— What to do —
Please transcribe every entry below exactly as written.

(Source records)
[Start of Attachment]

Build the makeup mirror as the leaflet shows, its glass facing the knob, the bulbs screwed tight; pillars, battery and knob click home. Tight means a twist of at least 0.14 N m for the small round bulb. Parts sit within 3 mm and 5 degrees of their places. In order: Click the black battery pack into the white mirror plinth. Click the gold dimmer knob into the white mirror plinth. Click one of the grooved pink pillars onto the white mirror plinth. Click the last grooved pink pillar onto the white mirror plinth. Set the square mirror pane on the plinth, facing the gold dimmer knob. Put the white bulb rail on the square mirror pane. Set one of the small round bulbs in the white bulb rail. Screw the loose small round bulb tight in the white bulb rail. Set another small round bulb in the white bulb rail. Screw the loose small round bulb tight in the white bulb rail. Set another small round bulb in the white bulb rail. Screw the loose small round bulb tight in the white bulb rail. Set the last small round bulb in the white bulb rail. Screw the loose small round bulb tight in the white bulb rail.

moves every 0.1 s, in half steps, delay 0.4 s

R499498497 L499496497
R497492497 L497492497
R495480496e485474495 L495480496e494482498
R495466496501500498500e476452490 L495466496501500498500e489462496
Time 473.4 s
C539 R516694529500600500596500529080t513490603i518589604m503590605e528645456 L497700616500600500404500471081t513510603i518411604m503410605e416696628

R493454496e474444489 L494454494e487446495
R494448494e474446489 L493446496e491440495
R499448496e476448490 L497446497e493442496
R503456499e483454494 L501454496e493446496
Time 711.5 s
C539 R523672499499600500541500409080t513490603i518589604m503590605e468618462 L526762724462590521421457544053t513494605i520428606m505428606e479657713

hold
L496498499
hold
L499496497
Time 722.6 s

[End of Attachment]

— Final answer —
Build the makeup mirror as the leaflet shows, its glass facing the knob, the bulbs screwed tight; pillars, battery and knob click home. Tight means a twist of at least 0.14 N m for the small round bulb. Parts sit within 3 mm and 5 degrees of their places. In order: Click the black battery pack into the white mirror plinth. Click the gold dimmer knob into the white mirror plinth. Click one of the grooved pink pillars onto the white mirror plinth. Click the last grooved pink pillar onto the white mirror plinth. Set the square mirror pane on the plinth, facing the gold dimmer knob. Put the white bulb rail on the square mirror pane. Set one of the small round bulbs in the white bulb rail. Screw the loose small round bulb tight in the white bulb rail. Set another small round bulb in the white bulb rail. Screw the loose small round bulb tight in the white bulb rail. Set another small round bulb in the white bulb rail. Screw the loose small round bulb tight in the white bulb rail. Set the last small round bulb in the white bulb rail. Screw the loose small round bulb tight in the white bulb rail.

moves every 0.1 s, in half steps, delay 0.4 s

R499498497 L499496497
R497492497 L497492497
R495480496e485474495 L495480496e494482498
R495466496501500498500e476452490 L495466496501500498500e489462496
Time 473.4 s
C539 R516694529500600500596500529080t513490603i518589604m503590605e528645456 L497700616500600500404500471081t513510603i518411604m503410605e416696628

R493454496e474444489 L494454494e487446495
R494448494e474446489 L493446496e491440495
R499448496e476448490 L497446497e493442496
R503456499e483454494 L501454496e493446496
Time 711.5 s
C539 R523672499499600500541500409080t513490603i518589604m503590605e468618462 L526762724462590521421457544053t513494605i520428606m505428606e479657713

hold
L496498499
hold
L499496497
Time 722.6 s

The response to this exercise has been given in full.